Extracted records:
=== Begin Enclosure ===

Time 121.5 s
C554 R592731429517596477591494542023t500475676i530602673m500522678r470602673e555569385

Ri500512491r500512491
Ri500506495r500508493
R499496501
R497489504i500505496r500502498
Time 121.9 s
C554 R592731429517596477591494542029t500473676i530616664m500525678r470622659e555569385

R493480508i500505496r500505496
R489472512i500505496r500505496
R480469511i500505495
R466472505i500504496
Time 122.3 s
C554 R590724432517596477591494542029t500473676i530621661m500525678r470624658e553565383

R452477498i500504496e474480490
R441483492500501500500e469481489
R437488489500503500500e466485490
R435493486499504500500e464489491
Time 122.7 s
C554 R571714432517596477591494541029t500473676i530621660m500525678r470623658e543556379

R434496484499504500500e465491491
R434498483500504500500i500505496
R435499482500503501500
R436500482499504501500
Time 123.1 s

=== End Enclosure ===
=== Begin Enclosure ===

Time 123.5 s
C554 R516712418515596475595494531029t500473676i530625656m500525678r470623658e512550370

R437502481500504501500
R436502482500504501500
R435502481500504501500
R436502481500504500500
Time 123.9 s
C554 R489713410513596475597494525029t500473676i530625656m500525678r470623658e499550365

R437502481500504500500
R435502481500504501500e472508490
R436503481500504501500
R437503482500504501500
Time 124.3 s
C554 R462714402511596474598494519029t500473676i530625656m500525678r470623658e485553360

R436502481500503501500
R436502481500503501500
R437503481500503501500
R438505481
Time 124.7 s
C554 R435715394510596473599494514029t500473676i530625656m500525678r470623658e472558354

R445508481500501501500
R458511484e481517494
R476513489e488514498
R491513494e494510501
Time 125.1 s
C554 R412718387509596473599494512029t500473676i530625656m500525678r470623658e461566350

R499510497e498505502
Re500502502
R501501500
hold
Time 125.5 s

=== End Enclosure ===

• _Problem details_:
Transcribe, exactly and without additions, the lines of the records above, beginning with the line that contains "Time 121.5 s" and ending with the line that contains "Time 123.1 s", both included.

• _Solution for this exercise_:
Time 121.5 s
C554 R592731429517596477591494542023t500475676i530602673m500522678r470602673e555569385

Ri500512491r500512491
Ri500506495r500508493
R499496501
R497489504i500505496r500502498
Time 121.9 s
C554 R592731429517596477591494542029t500473676i530616664m500525678r470622659e555569385

R493480508i500505496r500505496
R489472512i500505496r500505496
R480469511i500505495
R466472505i500504496
Time 122.3 s
C554 R590724432517596477591494542029t500473676i530621661m500525678r470624658e553565383

R452477498i500504496e474480490
R441483492500501500500e469481489
R437488489500503500500e466485490
R435493486499504500500e464489491
Time 122.7 s
C554 R571714432517596477591494541029t500473676i530621660m500525678r470623658e543556379

R434496484499504500500e465491491
R434498483500504500500i500505496
R435499482500503501500
R436500482499504501500
Time 123.1 s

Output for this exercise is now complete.